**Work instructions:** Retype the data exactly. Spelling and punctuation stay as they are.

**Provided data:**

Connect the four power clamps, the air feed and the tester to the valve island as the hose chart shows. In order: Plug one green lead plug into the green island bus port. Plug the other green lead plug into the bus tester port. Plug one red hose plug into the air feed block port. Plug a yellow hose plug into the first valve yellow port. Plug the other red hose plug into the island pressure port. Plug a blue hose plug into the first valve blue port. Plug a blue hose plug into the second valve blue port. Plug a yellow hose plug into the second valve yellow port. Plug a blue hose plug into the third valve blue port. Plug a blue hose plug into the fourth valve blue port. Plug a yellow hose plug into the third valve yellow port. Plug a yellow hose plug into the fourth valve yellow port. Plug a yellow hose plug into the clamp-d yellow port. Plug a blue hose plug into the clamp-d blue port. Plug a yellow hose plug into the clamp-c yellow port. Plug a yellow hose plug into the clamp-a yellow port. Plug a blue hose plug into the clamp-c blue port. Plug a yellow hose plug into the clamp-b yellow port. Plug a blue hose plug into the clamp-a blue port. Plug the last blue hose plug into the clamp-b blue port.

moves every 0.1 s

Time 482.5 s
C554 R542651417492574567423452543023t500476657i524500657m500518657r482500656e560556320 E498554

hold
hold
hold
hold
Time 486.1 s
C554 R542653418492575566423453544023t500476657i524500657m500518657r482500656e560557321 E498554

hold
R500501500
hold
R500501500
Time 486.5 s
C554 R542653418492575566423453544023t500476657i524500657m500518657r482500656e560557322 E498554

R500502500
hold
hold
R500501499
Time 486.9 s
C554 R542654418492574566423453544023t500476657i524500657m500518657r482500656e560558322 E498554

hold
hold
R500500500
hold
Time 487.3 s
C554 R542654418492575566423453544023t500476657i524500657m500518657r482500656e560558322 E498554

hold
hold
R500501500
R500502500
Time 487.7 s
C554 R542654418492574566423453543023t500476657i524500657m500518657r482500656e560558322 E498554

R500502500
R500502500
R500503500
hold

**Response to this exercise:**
Connect the four power clamps, the air feed and the tester to the valve island as the hose chart shows. In order: Plug one green lead plug into the green island bus port. Plug the other green lead plug into the bus tester port. Plug one red hose plug into the air feed block port. Plug a yellow hose plug into the first valve yellow port. Plug the other red hose plug into the island pressure port. Plug a blue hose plug into the first valve blue port. Plug a blue hose plug into the second valve blue port. Plug a yellow hose plug into the second valve yellow port. Plug a blue hose plug into the third valve blue port. Plug a blue hose plug into the fourth valve blue port. Plug a yellow hose plug into the third valve yellow port. Plug a yellow hose plug into the fourth valve yellow port. Plug a yellow hose plug into the clamp-d yellow port. Plug a blue hose plug into the clamp-d blue port. Plug a yellow hose plug into the clamp-c yellow port. Plug a yellow hose plug into the clamp-a yellow port. Plug a blue hose plug into the clamp-c blue port. Plug a yellow hose plug into the clamp-b yellow port. Plug a blue hose plug into the clamp-a blue port. Plug the last blue hose plug into the clamp-b blue port.

moves every 0.1 s

Time 482.5 s
C554 R542651417492574567423452543023t500476657i524500657m500518657r482500656e560556320 E498554

hold
hold
hold
hold
Time 486.1 s
C554 R542653418492575566423453544023t500476657i524500657m500518657r482500656e560557321 E498554

hold
R500501500
hold
R500501500
Time 486.5 s
C554 R542653418492575566423453544023t500476657i524500657m500518657r482500656e560557322 E498554

R500502500
hold
hold
R500501499
Time 486.9 s
C554 R542654418492574566423453544023t500476657i524500657m500518657r482500656e560558322 E498554

hold
hold
R500500500
hold
Time 487.3 s
C554 R542654418492575566423453544023t500476657i524500657m500518657r482500656e560558322 E498554

hold
hold
R500501500
R500502500
Time 487.7 s
C554 R542654418492574566423453543023t500476657i524500657m500518657r482500656e560558322 E498554

R500502500
R500502500
R500503500
hold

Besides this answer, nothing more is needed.